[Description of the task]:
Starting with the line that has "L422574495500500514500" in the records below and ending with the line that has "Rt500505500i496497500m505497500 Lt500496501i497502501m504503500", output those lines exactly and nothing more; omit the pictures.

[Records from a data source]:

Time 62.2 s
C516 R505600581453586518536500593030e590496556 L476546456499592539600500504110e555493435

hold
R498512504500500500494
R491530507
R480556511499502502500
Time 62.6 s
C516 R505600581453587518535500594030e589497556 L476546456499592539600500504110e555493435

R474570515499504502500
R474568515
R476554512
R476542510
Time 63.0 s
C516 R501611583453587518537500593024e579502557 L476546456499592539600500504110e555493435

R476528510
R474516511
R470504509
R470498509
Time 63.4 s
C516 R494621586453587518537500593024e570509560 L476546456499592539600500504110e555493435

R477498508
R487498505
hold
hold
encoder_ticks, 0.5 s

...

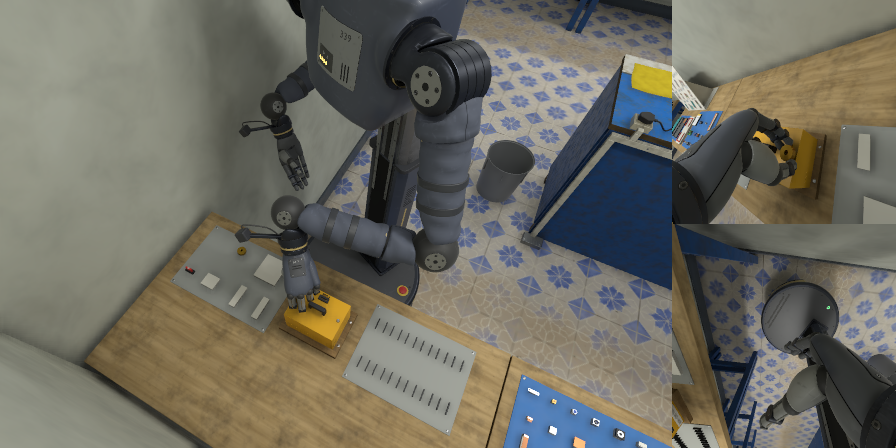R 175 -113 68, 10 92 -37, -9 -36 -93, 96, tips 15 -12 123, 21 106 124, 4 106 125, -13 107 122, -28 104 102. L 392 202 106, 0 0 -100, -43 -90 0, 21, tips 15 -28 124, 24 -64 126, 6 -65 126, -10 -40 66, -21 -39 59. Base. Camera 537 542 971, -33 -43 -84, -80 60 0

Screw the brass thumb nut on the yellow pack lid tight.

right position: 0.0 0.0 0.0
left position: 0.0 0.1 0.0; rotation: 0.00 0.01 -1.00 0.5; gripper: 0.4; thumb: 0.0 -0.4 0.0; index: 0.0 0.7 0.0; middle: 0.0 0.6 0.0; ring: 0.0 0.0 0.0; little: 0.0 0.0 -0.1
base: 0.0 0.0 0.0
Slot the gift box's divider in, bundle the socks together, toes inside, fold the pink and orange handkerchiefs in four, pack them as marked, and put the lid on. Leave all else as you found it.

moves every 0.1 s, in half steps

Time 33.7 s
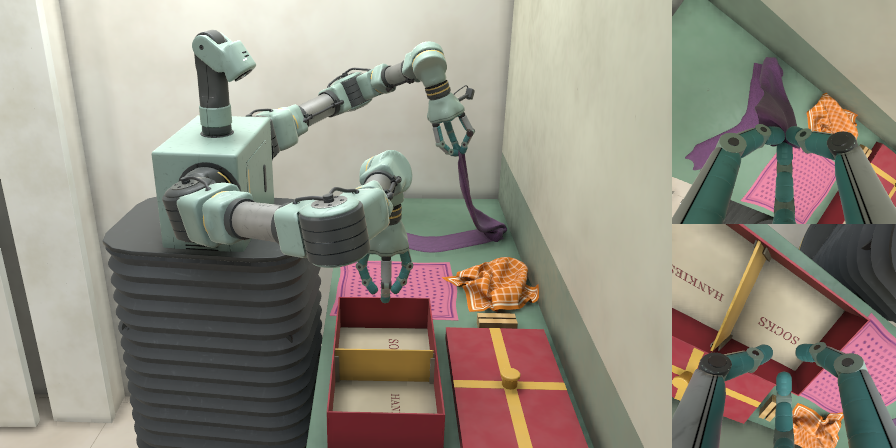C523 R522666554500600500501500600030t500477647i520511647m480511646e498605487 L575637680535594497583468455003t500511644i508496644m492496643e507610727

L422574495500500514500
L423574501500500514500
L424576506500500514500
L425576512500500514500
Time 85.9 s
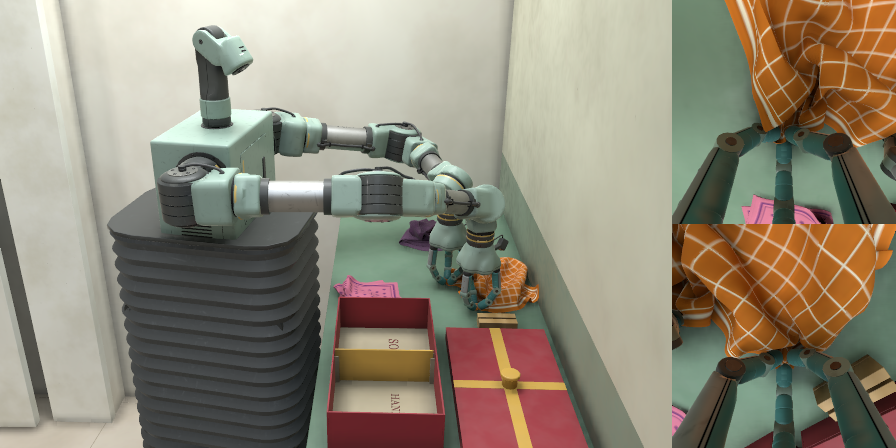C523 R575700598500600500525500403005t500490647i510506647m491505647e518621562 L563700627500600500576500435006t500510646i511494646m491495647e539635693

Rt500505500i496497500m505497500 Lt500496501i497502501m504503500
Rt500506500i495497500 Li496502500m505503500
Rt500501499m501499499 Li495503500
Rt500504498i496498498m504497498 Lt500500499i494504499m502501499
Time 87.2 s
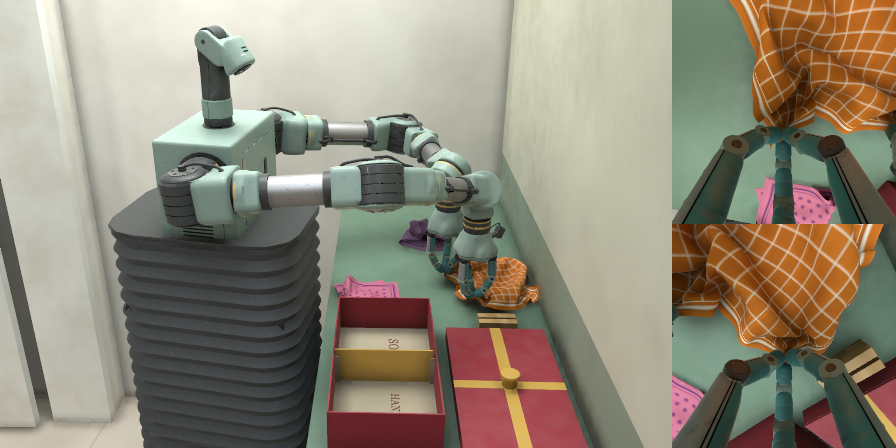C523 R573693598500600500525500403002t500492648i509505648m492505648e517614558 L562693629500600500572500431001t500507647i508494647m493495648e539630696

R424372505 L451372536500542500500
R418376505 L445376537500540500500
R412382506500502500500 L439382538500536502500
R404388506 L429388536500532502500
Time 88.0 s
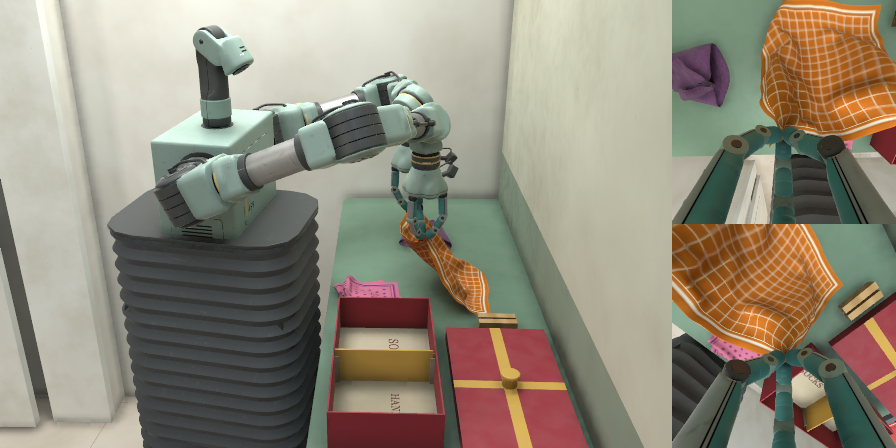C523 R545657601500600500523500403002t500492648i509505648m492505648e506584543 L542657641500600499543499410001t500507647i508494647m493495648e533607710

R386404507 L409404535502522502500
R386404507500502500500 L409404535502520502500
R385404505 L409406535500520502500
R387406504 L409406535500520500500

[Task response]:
L422574495500500514500
L423574501500500514500
L424576506500500514500
L425576512500500514500
Time 85.9 s
C523 R575700598500600500525500403005t500490647i510506647m491505647e518621562 L563700627500600500576500435006t500510646i511494646m491495647e539635693

Rt500505500i496497500m505497500 Lt500496501i497502501m504503500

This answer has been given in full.